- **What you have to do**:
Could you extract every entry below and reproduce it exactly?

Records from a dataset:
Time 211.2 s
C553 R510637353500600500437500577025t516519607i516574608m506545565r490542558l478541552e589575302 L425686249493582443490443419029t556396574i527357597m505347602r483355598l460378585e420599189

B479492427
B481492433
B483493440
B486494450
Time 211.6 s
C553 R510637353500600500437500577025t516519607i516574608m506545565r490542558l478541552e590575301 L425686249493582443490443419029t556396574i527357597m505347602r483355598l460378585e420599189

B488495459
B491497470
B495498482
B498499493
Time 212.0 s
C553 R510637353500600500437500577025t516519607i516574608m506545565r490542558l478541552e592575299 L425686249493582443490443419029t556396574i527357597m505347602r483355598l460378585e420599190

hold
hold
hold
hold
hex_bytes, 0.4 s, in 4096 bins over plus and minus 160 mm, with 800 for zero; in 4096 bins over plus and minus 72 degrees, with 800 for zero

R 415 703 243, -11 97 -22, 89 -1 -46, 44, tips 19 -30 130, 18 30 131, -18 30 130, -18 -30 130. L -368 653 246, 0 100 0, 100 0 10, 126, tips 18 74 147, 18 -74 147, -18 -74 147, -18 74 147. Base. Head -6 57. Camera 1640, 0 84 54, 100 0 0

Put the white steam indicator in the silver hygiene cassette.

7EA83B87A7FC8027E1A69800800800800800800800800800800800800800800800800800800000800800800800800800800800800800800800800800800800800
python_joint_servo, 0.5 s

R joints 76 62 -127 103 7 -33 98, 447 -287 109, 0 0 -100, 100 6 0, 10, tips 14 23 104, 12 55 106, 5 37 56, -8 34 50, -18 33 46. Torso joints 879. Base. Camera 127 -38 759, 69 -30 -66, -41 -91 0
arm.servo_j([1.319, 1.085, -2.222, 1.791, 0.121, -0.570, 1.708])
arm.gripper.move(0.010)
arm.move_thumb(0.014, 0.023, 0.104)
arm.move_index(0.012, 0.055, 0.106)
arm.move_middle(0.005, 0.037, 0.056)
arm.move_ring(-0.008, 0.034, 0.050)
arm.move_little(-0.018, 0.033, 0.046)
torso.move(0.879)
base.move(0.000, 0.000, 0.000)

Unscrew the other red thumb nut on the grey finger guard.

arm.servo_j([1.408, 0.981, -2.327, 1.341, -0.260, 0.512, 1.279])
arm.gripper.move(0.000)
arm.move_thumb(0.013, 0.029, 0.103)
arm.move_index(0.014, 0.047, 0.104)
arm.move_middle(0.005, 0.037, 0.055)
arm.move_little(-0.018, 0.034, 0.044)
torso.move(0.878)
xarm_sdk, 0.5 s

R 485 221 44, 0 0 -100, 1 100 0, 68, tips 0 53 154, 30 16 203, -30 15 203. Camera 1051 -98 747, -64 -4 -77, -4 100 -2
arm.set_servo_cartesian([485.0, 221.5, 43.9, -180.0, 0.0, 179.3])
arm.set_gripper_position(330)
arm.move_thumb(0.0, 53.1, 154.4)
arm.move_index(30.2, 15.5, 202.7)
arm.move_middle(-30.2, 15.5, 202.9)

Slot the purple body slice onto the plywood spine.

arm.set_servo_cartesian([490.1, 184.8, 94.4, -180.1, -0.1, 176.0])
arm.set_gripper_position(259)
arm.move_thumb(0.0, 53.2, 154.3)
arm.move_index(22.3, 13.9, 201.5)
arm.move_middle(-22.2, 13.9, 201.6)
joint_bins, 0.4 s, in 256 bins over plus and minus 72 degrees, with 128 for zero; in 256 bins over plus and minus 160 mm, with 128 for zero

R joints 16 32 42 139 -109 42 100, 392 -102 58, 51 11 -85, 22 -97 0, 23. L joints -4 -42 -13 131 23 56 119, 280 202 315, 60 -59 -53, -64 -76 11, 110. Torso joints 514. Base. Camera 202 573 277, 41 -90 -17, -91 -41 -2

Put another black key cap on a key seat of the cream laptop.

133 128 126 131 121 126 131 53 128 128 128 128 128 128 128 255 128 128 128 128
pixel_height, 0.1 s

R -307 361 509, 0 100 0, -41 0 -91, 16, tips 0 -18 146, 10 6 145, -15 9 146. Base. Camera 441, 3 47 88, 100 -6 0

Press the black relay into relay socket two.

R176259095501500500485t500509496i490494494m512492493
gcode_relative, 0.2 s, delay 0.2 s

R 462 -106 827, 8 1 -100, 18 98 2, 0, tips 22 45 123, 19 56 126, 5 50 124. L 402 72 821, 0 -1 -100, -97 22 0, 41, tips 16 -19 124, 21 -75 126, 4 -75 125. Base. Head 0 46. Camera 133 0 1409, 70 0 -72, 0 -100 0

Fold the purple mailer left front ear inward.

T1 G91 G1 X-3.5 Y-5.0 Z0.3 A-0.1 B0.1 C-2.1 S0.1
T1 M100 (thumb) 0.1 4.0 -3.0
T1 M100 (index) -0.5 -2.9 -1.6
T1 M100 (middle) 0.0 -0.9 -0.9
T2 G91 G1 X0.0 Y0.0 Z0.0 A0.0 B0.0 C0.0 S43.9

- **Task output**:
Time 211.2 s
C553 R510637353500600500437500577025t516519607i516574608m506545565r490542558l478541552e589575302 L425686249493582443490443419029t556396574i527357597m505347602r483355598l460378585e420599189

B479492427
B481492433
B483493440
B486494450
Time 211.6 s
C553 R510637353500600500437500577025t516519607i516574608m506545565r490542558l478541552e590575301 L425686249493582443490443419029t556396574i527357597m505347602r483355598l460378585e420599189

B488495459
B491497470
B495498482
B498499493
Time 212.0 s
C553 R510637353500600500437500577025t516519607i516574608m506545565r490542558l478541552e592575299 L425686249493582443490443419029t556396574i527357597m505347602r483355598l460378585e420599190

hold
hold
hold
hold
hex_bytes, 0.4 s, in 4096 bins over plus and minus 160 mm, with 800 for zero; in 4096 bins over plus and minus 72 degrees, with 800 for zero

R 415 703 243, -11 97 -22, 89 -1 -46, 44, tips 19 -30 130, 18 30 131, -18 30 130, -18 -30 130. L -368 653 246, 0 100 0, 100 0 10, 126, tips 18 74 147, 18 -74 147, -18 -74 147, -18 74 147. Base. Head -6 57. Camera 1640, 0 84 54, 100 0 0

Put the white steam indicator in the silver hygiene cassette.

7EA83B87A7FC8027E1A69800800800800800800800800800800800800800800800800800800000800800800800800800800800800800800800800800800800800
python_joint_servo, 0.5 s

R joints 76 62 -127 103 7 -33 98, 447 -287 109, 0 0 -100, 100 6 0, 10, tips 14 23 104, 12 55 106, 5 37 56, -8 34 50, -18 33 46. Torso joints 879. Base. Camera 127 -38 759, 69 -30 -66, -41 -91 0
arm.servo_j([1.319, 1.085, -2.222, 1.791, 0.121, -0.570, 1.708])
arm.gripper.move(0.010)
arm.move_thumb(0.014, 0.023, 0.104)
arm.move_index(0.012, 0.055, 0.106)
arm.move_middle(0.005, 0.037, 0.056)
arm.move_ring(-0.008, 0.034, 0.050)
arm.move_little(-0.018, 0.033, 0.046)
torso.move(0.879)
base.move(0.000, 0.000, 0.000)

Unscrew the other red thumb nut on the grey finger guard.

arm.servo_j([1.408, 0.981, -2.327, 1.341, -0.260, 0.512, 1.279])
arm.gripper.move(0.000)
arm.move_thumb(0.013, 0.029, 0.103)
arm.move_index(0.014, 0.047, 0.104)
arm.move_middle(0.005, 0.037, 0.055)
arm.move_little(-0.018, 0.034, 0.044)
torso.move(0.878)
xarm_sdk, 0.5 s

R 485 221 44, 0 0 -100, 1 100 0, 68, tips 0 53 154, 30 16 203, -30 15 203. Camera 1051 -98 747, -64 -4 -77, -4 100 -2
arm.set_servo_cartesian([485.0, 221.5, 43.9, -180.0, 0.0, 179.3])
arm.set_gripper_position(330)
arm.move_thumb(0.0, 53.1, 154.4)
arm.move_index(30.2, 15.5, 202.7)
arm.move_middle(-30.2, 15.5, 202.9)

Slot the purple body slice onto the plywood spine.

arm.set_servo_cartesian([490.1, 184.8, 94.4, -180.1, -0.1, 176.0])
arm.set_gripper_position(259)
arm.move_thumb(0.0, 53.2, 154.3)
arm.move_index(22.3, 13.9, 201.5)
arm.move_middle(-22.2, 13.9, 201.6)
joint_bins, 0.4 s, in 256 bins over plus and minus 72 degrees, with 128 for zero; in 256 bins over plus and minus 160 mm, with 128 for zero

R joints 16 32 42 139 -109 42 100, 392 -102 58, 51 11 -85, 22 -97 0, 23. L joints -4 -42 -13 131 23 56 119, 280 202 315, 60 -59 -53, -64 -76 11, 110. Torso joints 514. Base. Camera 202 573 277, 41 -90 -17, -91 -41 -2

Put another black key cap on a key seat of the cream laptop.

133 128 126 131 121 126 131 53 128 128 128 128 128 128 128 255 128 128 128 128
pixel_height, 0.1 s

R -307 361 509, 0 100 0, -41 0 -91, 16, tips 0 -18 146, 10 6 145, -15 9 146. Base. Camera 441, 3 47 88, 100 -6 0

Press the black relay into relay socket two.

R176259095501500500485t500509496i490494494m512492493
gcode_relative, 0.2 s, delay 0.2 s

R 462 -106 827, 8 1 -100, 18 98 2, 0, tips 22 45 123, 19 56 126, 5 50 124. L 402 72 821, 0 -1 -100, -97 22 0, 41, tips 16 -19 124, 21 -75 126, 4 -75 125. Base. Head 0 46. Camera 133 0 1409, 70 0 -72, 0 -100 0

Fold the purple mailer left front ear inward.

T1 G91 G1 X-3.5 Y-5.0 Z0.3 A-0.1 B0.1 C-2.1 S0.1
T1 M100 (thumb) 0.1 4.0 -3.0
T1 M100 (index) -0.5 -2.9 -1.6
T1 M100 (middle) 0.0 -0.9 -0.9
T2 G91 G1 X0.0 Y0.0 Z0.0 A0.0 B0.0 C0.0 S43.9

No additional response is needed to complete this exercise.